Le flash m’est venu lors d’une randonnée, en regardant les plissements rocheux, tous différents, qui se superposent et finissent pas former de fabuleux sommets. « Mais c’est bien sûr ! » me dis-je dans un réflexe d’Hercule Poirot, économico-innovateur.  « C’est comme un gât’olala : chaque couche de chocolat est délicieuse mais leur superposition devient explosive, en contribuant à la construction des saveurs ».  Penché sur mon ordi, je tente fébrilement l’aventure périlleuse de réinventer le cambrien, le jurassique et autre holocène en mode robotique, cambouis et autre roulement.

Les années 60 sont l’ère du Bouvart et Rattinet, un petit bouquin jaune à la forme longiligne, qui, associé à la règle à calcul a donné libre cours à l’imagination de l’ingénieur roi. On ose tout : envoyer des hommes dans la Lune, inventer la voiture populaire, qu’elle s’appelle 4L ou coccinelle, ou construire un supersonique civil transatlantique… sans trop regarder à la dépense. Normal, on est à fond dans les 30 glorieuses.
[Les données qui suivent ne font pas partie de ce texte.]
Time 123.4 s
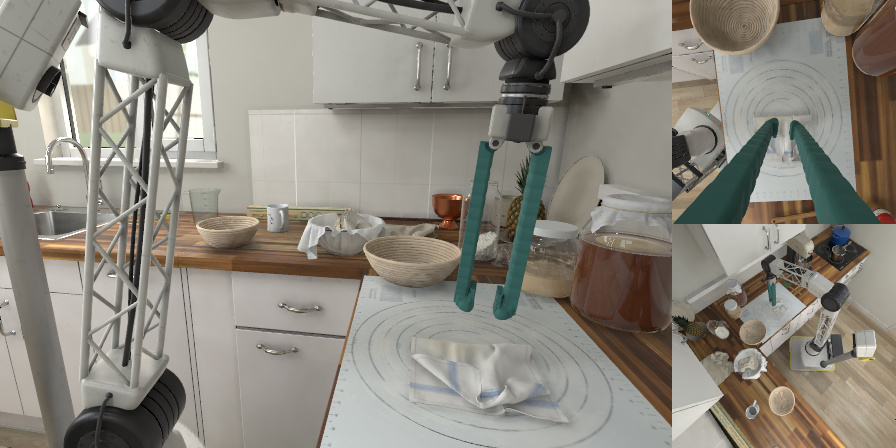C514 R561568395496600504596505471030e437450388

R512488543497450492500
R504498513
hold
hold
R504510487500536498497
L’ère des déprimes caractérise la décennie suivante. Un gros coup de tonnerre qui marque la fin d’une époque. Avec les chocs pétroliers, on se met à broyer du noir. Les indicateurs financiers s’affolent. Il faut trouver des économies. L’industrie commence à penser délocalisation…mais encore à petite dose.

Les années 80 voient naitre l’ère de la pomme. La révolution du numérique entre dans l’industrie avec les premiers PC d’IBM et les Apple II. Le patron, c’est l’informaticien, maitre du système. C’est aussi l’heure du Far-West chez les éditeurs de logiciels qui se lancent dans l’aventure, parfois pour 2 ou 3 clients. Cette vague se fracassera sur le bug de l’an 2000, un fantasme de l’époque, qui a démarré la consolidation du secteur, accéléré la croissance d’Internet et a vu naitre les géants GAFA.

L’ère des Muda qui débute vers 1990, fait faire un régime drastique à l’industrie avec un concept japonais, le TPS, que les américains, férus de marketing rebaptise du nom de Lean manufacturing. L’atelier se couvre d’indicateurs, de process, d’outils de pilotage. On croit découvrir le graal de la qualité et de la performance, en oubliant, bien trop souvent le côté humain qui était pourtant dans la philosophie de Taiichi Ohno. Il faudra plus de 20 ans de déshérence pour que le Lean voyou soit enfin compris comme un fabuleux outil d’intelligence collective.

2000 marque le début de l’ère Excel. Le pouvoir passe aux contrôleurs de gestion. C’est l’externalisation à-tout-va des services et les délocalisations vers les pays low cost. Le dogme du fabless, l’entreprise sans usine, continue ses ravages encore aujourd’hui. Perdre une usine c’est perdre tout un savoir-faire pourtant essentiel à la R&D. La fable de la Chine, usine du monde (à eux la production, à nous les métiers nobles de l’innovation) n’a hélas rassuré que les gogos qui ont voulu y croire.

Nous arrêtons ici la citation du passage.